A key issue is that to open a new plant or to expand capacity in an existing one, manufacturers must hunt for old presses. With an extremely limited stock out there, ‘digging’ in dirty warehouses is no longer just the pursuit of record collectors. But even if can get your hands on a press, because the technologies underpinning the process have barely evolved, vinyl records are subject to hard limits on supply. Whether it’s galvanics, stampers or actually pressing the record, this highly labour intensive operation faces bottlenecks at nearly every stage. Even if a plant works round the clock for months, rarely can keep it up with demand.

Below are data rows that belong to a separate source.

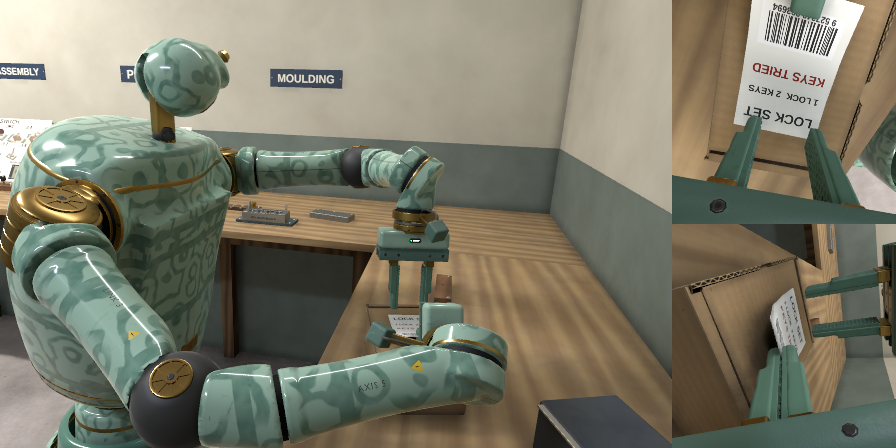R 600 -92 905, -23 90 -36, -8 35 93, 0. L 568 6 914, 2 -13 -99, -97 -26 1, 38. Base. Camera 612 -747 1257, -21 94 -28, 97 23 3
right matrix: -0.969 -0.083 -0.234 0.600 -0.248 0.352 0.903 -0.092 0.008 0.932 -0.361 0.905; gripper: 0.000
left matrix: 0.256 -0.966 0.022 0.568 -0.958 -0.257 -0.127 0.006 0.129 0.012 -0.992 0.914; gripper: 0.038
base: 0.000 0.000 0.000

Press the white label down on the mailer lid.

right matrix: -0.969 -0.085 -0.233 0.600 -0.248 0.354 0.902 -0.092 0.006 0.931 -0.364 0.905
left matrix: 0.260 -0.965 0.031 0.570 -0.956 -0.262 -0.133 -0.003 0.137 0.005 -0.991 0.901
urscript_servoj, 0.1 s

But in the past six months, two companies Germany’s Newbilt and Toronto-based Viryl Technologies have introduced the first new record-pressing machines in decades. Whilst Newbilt’s machine is simply an update of existing technology, Viryl’s Warm Tone claims to be the world’s first fully automated, computerised pressing machine. The press can monitor everything from nozzle pressure to temperature to the purity of vinyl, which could help factories on their quest to producing that perfect record. And where an old press can knock out a record every forty seconds, a Warm Tone can apparently do so in just twenty-five.

With the Warm Tone set to debut at Hand Drawn Pressing in Texas this Fall, we caught up with Viryl’s Alex DesRoches to quiz him about what these new machines mean for the record industry.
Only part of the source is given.